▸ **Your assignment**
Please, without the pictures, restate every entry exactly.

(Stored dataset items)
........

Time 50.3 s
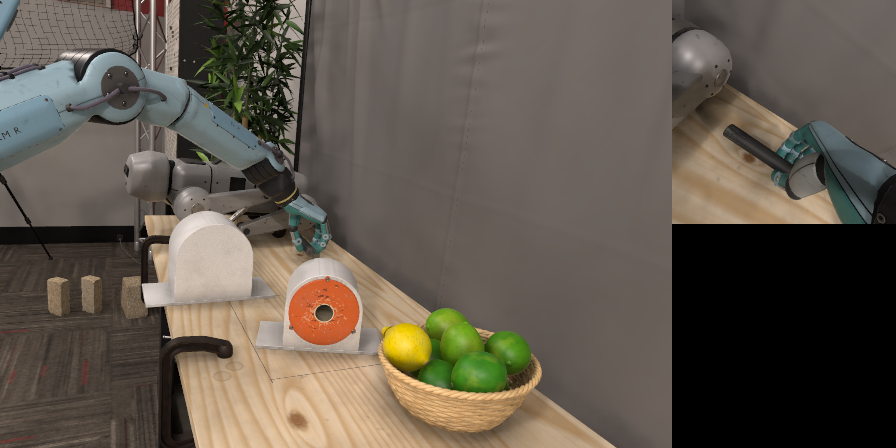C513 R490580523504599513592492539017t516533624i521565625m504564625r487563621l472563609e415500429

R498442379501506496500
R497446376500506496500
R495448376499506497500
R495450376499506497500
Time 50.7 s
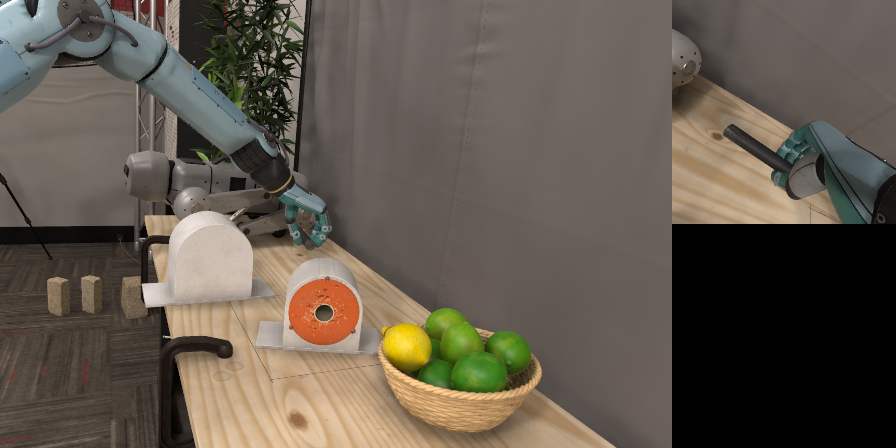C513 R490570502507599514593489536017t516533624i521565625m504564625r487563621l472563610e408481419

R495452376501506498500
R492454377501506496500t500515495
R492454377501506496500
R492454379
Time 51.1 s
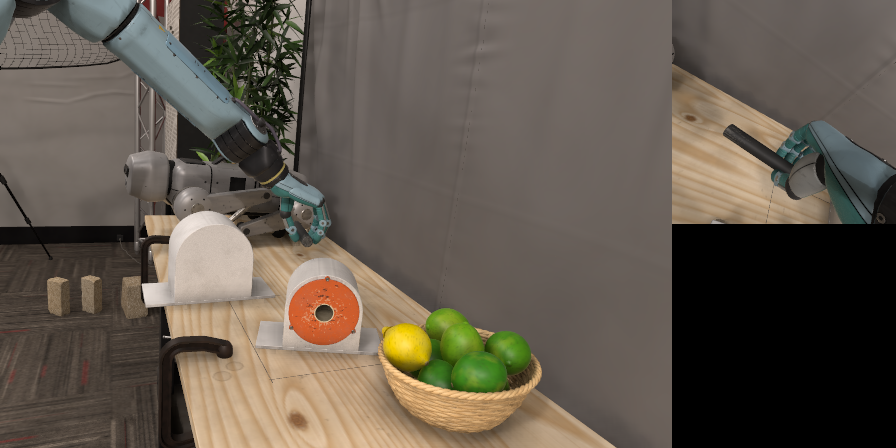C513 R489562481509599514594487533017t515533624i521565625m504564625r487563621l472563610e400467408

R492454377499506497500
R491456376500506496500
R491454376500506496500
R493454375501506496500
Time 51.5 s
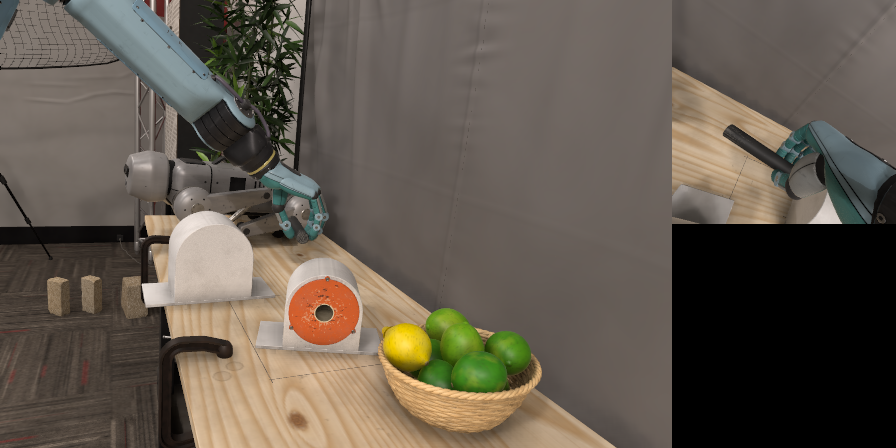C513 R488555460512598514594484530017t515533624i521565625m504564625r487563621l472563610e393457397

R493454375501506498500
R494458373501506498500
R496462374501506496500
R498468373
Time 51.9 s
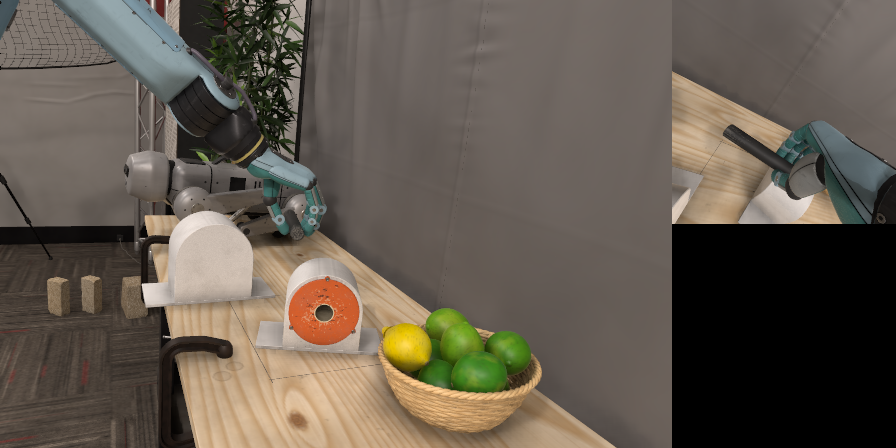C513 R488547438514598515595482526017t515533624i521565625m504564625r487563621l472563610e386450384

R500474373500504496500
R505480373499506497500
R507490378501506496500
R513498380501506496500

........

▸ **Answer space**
Time 50.3 s
C513 R490580523504599513592492539017t516533624i521565625m504564625r487563621l472563609e415500429

R498442379501506496500
R497446376500506496500
R495448376499506497500
R495450376499506497500
Time 50.7 s
C513 R490570502507599514593489536017t516533624i521565625m504564625r487563621l472563610e408481419

R495452376501506498500
R492454377501506496500t500515495
R492454377501506496500
R492454379
Time 51.1 s
C513 R489562481509599514594487533017t515533624i521565625m504564625r487563621l472563610e400467408

R492454377499506497500
R491456376500506496500
R491454376500506496500
R493454375501506496500
Time 51.5 s
C513 R488555460512598514594484530017t515533624i521565625m504564625r487563621l472563610e393457397

R493454375501506498500
R494458373501506498500
R496462374501506496500
R498468373
Time 51.9 s
C513 R488547438514598515595482526017t515533624i521565625m504564625r487563621l472563610e386450384

R500474373500504496500
R505480373499506497500
R507490378501506496500
R513498380501506496500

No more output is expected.